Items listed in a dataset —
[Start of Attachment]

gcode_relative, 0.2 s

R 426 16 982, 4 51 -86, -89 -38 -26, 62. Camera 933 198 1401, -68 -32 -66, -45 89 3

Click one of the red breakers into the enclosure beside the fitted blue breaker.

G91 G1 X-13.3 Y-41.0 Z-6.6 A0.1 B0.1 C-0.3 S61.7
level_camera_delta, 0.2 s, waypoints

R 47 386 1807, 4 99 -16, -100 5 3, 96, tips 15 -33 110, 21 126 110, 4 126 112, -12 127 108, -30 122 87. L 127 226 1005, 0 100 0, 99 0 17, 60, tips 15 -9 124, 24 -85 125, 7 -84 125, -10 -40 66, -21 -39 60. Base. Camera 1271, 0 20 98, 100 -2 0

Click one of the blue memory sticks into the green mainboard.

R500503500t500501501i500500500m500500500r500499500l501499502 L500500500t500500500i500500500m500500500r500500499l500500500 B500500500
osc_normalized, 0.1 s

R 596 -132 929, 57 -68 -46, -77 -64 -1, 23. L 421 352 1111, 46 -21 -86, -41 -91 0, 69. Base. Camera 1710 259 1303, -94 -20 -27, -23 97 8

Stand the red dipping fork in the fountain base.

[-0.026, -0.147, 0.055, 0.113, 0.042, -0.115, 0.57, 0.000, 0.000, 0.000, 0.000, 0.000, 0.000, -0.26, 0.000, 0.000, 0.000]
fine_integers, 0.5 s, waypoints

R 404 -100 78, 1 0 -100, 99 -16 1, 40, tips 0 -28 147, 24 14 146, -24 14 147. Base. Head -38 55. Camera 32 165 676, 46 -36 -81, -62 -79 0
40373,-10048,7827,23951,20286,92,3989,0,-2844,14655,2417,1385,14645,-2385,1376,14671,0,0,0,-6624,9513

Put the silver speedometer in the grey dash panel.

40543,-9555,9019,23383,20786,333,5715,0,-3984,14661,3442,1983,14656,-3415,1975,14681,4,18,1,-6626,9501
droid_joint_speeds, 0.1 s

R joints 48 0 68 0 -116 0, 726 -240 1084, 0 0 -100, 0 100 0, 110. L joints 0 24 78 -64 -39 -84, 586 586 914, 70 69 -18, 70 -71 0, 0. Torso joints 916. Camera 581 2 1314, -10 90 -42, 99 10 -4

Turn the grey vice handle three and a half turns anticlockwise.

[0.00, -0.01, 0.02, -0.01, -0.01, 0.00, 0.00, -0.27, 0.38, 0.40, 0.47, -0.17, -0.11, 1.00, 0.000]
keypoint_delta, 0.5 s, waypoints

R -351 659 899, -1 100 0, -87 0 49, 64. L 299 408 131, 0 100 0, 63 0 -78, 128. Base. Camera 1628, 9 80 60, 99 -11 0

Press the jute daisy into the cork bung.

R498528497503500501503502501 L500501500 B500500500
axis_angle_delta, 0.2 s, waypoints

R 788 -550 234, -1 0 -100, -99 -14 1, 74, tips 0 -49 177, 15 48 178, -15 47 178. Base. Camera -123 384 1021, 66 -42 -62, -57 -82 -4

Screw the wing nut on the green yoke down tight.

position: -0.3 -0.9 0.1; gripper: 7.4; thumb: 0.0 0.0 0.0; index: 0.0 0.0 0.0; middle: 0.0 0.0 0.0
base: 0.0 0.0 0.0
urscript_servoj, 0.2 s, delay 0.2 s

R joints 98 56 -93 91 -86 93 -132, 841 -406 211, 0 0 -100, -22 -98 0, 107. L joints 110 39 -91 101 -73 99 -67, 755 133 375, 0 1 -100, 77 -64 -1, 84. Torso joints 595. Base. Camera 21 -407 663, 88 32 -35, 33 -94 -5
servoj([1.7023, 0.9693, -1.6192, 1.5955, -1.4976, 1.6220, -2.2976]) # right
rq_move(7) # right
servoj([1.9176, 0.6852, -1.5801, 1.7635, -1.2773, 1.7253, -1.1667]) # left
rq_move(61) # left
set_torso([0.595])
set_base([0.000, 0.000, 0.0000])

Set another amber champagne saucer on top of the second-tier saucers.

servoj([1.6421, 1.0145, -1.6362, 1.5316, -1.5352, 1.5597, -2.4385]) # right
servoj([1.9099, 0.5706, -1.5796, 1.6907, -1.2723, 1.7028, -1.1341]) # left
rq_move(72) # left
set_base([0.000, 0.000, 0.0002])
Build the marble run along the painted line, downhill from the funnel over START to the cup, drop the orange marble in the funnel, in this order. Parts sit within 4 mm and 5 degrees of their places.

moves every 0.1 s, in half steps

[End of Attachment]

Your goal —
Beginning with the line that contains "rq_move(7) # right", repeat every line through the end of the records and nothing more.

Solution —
rq_move(7) # right
servoj([1.9176, 0.6852, -1.5801, 1.7635, -1.2773, 1.7253, -1.1667]) # left
rq_move(61) # left
set_torso([0.595])
set_base([0.000, 0.000, 0.0000])

Set another amber champagne saucer on top of the second-tier saucers.

servoj([1.6421, 1.0145, -1.6362, 1.5316, -1.5352, 1.5597, -2.4385]) # right
servoj([1.9099, 0.5706, -1.5796, 1.6907, -1.2723, 1.7028, -1.1341]) # left
rq_move(72) # left
set_base([0.000, 0.000, 0.0002])
Build the marble run along the painted line, downhill from the funnel over START to the cup, drop the orange marble in the funnel, in this order. Parts sit within 4 mm and 5 degrees of their places.

moves every 0.1 s, in half steps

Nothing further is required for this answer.